With respect to mobile devices, there is a delicate balancing act that falls somewhere between their desirability and their practical value in the laboratory. Limited screen sizes, gesture/touch navigation, virtual keyboards and their physical vulnerability in a laboratory all conspire to challenge the business case for their use.
But there is potential in that mobility, and ‘apps’ that offer dedicated functionality and are tailored for the small screen sizes. The social media argument is an interesting one. Although in the consumer world, social media serve an entire spectrum of good bad and ugly usage, the underlying principles of communication, sharing and collaboration are highly relevant to the modern ‘externalised’ laboratory environment.

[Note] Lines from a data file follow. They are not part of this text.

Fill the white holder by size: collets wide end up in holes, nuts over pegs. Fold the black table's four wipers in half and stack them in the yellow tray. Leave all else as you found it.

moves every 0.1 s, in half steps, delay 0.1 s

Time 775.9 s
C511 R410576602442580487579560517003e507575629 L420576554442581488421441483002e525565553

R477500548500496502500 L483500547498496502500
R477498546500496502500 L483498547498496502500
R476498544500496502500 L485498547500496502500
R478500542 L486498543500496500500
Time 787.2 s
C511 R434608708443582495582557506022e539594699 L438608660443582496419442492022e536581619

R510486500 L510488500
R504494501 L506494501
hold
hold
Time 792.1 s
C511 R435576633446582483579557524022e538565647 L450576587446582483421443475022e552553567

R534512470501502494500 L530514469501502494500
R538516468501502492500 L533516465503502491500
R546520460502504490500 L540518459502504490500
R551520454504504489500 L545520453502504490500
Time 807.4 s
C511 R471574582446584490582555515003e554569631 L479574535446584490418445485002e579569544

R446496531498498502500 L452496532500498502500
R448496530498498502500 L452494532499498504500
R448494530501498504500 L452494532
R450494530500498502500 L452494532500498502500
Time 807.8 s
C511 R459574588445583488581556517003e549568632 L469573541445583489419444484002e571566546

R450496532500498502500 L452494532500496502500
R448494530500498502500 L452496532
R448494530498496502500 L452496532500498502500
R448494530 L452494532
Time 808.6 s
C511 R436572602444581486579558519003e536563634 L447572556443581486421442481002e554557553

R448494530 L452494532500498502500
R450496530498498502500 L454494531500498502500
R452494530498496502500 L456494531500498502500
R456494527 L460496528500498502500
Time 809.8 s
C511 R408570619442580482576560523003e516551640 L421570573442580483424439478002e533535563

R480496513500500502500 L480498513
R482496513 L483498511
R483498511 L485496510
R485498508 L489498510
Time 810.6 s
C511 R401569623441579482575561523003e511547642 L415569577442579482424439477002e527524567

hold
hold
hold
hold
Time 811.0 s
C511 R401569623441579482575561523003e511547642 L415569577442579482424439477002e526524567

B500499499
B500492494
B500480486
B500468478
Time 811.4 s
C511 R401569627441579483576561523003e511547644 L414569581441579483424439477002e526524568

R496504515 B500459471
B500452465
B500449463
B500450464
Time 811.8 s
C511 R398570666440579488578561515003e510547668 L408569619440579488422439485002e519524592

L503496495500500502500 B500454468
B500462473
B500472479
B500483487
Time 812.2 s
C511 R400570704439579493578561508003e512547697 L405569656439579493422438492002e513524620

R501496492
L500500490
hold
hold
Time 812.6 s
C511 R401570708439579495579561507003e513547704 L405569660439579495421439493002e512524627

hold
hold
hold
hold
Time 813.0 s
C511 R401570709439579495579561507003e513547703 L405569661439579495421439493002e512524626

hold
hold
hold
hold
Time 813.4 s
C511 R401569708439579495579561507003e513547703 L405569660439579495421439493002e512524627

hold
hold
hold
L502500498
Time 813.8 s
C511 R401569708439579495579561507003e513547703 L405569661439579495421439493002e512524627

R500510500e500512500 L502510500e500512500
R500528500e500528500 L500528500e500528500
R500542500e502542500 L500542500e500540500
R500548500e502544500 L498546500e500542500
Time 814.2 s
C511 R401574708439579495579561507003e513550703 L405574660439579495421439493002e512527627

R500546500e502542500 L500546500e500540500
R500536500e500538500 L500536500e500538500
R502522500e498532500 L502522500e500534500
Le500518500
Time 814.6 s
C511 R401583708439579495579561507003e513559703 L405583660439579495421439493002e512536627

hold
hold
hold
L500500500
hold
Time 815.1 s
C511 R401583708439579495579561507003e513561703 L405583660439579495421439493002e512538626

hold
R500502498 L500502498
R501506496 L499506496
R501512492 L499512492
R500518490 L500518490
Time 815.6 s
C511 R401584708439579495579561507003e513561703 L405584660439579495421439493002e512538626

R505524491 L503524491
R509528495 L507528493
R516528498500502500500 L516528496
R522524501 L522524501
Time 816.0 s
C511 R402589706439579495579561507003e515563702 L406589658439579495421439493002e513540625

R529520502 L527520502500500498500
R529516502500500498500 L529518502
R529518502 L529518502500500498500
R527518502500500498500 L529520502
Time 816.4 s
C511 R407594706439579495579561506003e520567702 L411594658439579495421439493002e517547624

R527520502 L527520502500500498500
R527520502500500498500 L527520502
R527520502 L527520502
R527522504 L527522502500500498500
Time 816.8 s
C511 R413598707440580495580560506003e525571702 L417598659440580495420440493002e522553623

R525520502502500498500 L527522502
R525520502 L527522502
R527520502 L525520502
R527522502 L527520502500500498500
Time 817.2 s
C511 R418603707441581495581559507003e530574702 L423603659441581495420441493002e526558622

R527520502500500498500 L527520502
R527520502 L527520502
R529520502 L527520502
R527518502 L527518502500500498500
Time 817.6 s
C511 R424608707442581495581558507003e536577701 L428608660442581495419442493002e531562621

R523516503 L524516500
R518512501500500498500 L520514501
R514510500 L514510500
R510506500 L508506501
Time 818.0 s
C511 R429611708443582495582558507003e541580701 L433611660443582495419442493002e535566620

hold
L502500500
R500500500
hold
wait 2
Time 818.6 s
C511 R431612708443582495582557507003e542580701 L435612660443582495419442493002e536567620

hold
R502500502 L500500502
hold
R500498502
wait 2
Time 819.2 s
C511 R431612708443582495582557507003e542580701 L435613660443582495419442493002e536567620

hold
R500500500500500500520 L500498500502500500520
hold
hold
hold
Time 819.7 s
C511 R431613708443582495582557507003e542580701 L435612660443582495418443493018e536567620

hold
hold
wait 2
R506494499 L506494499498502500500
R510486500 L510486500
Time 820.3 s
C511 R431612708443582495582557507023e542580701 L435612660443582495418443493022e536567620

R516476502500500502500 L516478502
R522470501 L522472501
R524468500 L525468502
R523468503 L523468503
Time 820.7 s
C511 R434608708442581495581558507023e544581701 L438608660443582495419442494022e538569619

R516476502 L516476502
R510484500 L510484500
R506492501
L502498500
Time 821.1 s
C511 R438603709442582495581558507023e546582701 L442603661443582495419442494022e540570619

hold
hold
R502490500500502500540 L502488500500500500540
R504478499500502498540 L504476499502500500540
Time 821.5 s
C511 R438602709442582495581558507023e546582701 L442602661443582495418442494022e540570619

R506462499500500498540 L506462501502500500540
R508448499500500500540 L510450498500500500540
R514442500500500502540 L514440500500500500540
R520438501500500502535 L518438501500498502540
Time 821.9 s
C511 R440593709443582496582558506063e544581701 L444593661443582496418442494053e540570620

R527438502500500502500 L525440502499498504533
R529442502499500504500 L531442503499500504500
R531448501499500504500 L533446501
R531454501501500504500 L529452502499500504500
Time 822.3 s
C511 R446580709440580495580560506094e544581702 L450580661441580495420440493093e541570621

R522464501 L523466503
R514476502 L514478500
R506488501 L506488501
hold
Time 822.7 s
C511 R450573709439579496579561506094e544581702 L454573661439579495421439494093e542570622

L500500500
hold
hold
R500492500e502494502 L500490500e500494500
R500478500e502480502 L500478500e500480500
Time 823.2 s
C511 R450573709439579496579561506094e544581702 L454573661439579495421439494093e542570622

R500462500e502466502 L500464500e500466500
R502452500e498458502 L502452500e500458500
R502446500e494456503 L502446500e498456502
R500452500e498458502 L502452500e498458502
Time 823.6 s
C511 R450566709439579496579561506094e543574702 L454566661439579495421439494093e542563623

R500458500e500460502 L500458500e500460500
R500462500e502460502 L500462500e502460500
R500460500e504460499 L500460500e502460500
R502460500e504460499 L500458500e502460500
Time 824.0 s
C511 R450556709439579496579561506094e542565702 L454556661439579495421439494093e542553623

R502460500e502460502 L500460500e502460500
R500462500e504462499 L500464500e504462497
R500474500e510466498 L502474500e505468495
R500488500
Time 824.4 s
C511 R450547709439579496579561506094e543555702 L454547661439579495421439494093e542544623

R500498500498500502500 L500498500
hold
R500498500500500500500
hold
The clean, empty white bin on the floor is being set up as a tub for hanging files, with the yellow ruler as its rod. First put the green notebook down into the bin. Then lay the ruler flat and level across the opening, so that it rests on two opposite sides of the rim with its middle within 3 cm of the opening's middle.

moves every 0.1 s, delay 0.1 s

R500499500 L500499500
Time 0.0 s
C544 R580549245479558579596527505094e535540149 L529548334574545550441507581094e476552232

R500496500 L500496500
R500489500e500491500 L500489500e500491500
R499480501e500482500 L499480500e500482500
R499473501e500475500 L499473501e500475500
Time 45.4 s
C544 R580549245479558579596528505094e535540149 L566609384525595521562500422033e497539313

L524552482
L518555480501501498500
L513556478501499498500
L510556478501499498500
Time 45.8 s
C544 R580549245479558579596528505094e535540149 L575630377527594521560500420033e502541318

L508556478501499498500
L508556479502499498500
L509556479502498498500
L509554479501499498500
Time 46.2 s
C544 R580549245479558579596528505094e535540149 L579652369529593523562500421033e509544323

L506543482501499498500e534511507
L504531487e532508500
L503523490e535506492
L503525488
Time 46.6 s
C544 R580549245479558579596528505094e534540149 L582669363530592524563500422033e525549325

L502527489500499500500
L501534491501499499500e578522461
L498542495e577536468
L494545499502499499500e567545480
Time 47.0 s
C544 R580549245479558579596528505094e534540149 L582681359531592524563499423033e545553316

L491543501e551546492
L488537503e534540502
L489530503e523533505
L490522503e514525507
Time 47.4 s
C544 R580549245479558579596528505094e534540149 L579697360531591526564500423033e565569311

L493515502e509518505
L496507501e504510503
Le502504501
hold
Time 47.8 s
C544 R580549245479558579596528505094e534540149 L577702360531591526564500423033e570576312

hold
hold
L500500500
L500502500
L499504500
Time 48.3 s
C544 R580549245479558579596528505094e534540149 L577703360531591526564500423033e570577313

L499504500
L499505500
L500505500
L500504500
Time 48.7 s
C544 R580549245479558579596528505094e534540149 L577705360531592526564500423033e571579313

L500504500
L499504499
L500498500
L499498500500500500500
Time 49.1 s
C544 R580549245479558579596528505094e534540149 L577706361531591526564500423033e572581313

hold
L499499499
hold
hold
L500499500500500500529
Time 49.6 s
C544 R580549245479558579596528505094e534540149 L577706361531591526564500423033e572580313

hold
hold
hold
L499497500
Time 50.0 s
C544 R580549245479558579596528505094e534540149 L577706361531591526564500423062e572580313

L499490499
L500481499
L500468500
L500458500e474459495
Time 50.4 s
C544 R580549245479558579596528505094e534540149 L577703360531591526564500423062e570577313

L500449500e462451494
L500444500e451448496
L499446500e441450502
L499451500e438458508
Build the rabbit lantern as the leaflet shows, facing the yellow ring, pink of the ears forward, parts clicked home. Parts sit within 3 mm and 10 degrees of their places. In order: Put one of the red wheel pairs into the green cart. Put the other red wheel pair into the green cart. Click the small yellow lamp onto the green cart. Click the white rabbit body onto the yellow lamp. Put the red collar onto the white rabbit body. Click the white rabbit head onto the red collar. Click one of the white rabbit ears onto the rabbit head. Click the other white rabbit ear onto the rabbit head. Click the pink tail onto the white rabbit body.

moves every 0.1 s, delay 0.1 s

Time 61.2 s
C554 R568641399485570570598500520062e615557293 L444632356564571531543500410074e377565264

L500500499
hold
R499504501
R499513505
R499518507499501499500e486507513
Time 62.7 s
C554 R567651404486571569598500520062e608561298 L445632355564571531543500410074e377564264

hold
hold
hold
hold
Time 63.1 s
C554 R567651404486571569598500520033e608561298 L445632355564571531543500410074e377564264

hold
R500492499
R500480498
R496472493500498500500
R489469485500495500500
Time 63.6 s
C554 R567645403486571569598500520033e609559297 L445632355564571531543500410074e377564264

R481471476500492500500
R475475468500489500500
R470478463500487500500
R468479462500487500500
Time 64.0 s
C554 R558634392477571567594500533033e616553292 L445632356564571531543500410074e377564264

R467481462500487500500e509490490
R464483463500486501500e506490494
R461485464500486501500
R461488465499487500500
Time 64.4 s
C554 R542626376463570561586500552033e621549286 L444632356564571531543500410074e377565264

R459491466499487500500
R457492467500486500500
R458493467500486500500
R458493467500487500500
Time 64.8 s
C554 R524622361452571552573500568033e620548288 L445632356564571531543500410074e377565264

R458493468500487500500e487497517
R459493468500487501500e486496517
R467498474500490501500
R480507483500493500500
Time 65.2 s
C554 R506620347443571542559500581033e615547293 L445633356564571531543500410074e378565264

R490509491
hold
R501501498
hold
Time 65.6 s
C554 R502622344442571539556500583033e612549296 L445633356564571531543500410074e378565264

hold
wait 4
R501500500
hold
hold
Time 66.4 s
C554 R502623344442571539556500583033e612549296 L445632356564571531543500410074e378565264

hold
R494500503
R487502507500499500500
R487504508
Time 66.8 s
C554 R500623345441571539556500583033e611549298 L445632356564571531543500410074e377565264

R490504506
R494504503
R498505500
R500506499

For this reason, they do have significant potential for the laboratory, particularly if they can be incorporated into the controlled environment of the informatics portfolio.
Of course, ‘cultural’ issues remain with respect to user adoption, but using the ‘push’ principles to inform, rather than the traditional ‘pull’, i.e. the information is there, but you have to find it, would seem to take a distinct advantage of the benefits of ‘social media’.
All of this adds up to some interesting times for laboratory informatics. With evolving business needs and rapid changes in consumer technologies that influence expectations in the laboratory, the gauntlet has been thrown down, and there is good evidence that the market is moving to address these demands.